Arpa-E’s bet: $1,019,874
Utility-Scale Battery
Wind and solar power are clean but inconveniently intermittent. To keep the power flowing, MIT materials scientist Donald Sadoway proposes building storage batteries large enough to power whole neighborhoods. Inside his prototype are three layers of molten fluid: magnesium, antimony, and an electrolyte solution that transfers magnesium ions (charged atoms) to the antimony, producing an electric current.

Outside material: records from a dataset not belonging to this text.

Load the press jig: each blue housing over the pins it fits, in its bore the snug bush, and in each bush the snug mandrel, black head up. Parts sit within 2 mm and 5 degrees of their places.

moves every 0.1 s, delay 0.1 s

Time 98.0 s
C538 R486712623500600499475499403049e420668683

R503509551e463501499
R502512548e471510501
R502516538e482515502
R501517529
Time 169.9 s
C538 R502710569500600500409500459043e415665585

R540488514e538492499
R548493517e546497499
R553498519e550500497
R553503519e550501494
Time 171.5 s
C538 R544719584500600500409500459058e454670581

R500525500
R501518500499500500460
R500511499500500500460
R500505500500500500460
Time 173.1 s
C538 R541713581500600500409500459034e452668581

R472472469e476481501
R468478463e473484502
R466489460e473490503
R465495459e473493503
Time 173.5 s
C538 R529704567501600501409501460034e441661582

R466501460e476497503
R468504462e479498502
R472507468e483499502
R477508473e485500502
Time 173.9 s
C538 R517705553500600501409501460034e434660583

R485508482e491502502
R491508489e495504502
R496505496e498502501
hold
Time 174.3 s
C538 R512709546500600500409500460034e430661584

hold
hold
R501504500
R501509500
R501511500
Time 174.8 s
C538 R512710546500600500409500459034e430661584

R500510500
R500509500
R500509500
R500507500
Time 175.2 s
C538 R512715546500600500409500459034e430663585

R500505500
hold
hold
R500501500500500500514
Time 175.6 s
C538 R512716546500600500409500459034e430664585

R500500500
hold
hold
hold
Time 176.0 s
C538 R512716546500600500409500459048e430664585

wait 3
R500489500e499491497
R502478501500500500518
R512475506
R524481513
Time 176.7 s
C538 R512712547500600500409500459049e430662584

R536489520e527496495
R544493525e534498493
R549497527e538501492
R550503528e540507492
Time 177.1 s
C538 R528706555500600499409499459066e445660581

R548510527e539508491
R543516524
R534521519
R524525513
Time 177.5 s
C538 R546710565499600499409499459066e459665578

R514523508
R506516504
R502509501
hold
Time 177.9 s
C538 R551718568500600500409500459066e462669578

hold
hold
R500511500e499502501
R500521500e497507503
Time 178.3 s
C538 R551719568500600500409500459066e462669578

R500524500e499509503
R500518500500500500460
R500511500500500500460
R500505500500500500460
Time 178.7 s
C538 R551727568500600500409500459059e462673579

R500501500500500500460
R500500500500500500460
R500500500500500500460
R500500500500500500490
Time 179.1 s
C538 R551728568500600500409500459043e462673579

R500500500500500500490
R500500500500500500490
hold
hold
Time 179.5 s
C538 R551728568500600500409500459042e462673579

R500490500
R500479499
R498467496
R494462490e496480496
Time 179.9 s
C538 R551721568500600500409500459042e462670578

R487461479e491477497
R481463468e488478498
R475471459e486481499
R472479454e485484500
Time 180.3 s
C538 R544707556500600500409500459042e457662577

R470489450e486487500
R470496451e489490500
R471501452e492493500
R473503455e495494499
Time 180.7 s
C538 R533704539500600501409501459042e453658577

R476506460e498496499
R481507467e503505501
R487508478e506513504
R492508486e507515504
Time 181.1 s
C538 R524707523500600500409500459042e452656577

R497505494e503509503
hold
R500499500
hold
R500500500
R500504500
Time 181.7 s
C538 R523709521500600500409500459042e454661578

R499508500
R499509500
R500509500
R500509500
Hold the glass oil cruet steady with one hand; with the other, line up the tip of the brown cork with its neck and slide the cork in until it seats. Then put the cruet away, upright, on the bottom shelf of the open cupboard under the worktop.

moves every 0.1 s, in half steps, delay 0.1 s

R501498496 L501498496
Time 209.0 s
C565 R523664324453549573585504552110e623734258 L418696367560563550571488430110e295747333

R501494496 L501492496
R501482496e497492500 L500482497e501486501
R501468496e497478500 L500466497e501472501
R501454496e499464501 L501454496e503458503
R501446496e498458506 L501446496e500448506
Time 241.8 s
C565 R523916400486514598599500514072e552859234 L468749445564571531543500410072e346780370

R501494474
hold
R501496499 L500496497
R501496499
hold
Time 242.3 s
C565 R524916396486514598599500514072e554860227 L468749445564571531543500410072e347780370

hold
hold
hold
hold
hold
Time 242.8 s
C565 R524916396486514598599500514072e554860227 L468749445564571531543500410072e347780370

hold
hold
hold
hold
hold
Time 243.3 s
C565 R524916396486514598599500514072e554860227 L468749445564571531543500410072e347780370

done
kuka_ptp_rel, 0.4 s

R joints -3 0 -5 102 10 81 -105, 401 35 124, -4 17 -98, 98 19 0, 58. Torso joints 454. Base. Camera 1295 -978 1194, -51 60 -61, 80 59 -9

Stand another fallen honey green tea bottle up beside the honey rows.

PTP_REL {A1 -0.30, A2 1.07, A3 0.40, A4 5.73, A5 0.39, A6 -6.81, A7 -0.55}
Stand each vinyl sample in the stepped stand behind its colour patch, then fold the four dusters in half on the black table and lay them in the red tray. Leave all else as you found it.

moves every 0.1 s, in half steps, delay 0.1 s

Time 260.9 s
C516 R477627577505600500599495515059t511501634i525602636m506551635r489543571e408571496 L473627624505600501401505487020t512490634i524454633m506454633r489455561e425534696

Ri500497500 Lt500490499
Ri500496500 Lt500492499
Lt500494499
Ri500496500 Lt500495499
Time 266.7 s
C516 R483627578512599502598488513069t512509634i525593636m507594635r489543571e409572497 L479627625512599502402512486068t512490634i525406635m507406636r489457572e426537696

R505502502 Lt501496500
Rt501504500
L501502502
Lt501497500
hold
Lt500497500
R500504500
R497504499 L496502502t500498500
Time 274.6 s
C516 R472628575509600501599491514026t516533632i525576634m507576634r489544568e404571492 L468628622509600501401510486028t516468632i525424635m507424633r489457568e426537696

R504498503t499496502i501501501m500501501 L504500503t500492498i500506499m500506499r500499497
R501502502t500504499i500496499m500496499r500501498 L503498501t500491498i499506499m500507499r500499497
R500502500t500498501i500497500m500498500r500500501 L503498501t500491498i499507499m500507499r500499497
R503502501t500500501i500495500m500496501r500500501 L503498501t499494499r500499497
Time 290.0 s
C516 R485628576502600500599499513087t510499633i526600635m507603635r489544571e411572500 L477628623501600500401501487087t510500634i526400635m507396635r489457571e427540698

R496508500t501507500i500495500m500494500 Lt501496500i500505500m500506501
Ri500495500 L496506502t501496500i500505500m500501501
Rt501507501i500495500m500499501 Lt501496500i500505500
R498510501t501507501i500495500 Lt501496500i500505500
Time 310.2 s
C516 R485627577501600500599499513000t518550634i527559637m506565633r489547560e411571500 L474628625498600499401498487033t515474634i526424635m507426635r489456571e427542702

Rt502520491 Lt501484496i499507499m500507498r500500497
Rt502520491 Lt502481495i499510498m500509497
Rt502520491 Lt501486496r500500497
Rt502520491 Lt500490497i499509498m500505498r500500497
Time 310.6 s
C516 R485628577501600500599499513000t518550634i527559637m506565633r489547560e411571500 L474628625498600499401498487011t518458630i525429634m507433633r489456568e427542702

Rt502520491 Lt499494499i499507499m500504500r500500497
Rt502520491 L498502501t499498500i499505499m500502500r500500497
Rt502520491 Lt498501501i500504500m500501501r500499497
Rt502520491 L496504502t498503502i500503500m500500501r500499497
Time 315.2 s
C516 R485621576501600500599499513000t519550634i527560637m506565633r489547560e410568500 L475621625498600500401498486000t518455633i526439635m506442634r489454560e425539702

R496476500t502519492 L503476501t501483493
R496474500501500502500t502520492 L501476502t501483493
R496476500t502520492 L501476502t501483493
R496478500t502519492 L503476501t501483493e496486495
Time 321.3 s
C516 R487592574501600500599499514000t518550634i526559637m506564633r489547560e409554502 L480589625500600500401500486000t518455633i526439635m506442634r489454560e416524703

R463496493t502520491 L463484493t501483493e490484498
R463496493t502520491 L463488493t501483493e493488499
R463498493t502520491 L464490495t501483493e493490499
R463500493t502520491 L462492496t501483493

Compared with other batteries, this design is relatively cheap, and it can be scaled up to hold enough surplus electricity for a subdivision or a hospital, releasing it when needed. “After dark or when the wind isn’t blowing, you’ll still have uninterrupted power,” Sadoway says.
Arpa-E’s bet: $6,949,584
Cheap Solar Electricity
Another big drawback of solar power is cost: The silicon wafers that absorb sunlight and turn it into electric current can run upwards of $130 a pound because of a complex fabrication process that involves melting silicon, letting it crystallize into large ingots, and cutting it into thin wafers. Massachusetts-based 1366 Technologies simplifies things by repeatedly skimming the solid “skin” off the top of a pool of molten silicon. Mechanical engineer Frank van Mierlo, 1366’s CEO, says this method should cut the cost of photovoltaic wafers by two-thirds. “Ideally, we could produce electricity with solar at the same price you can produce electricity with coal.”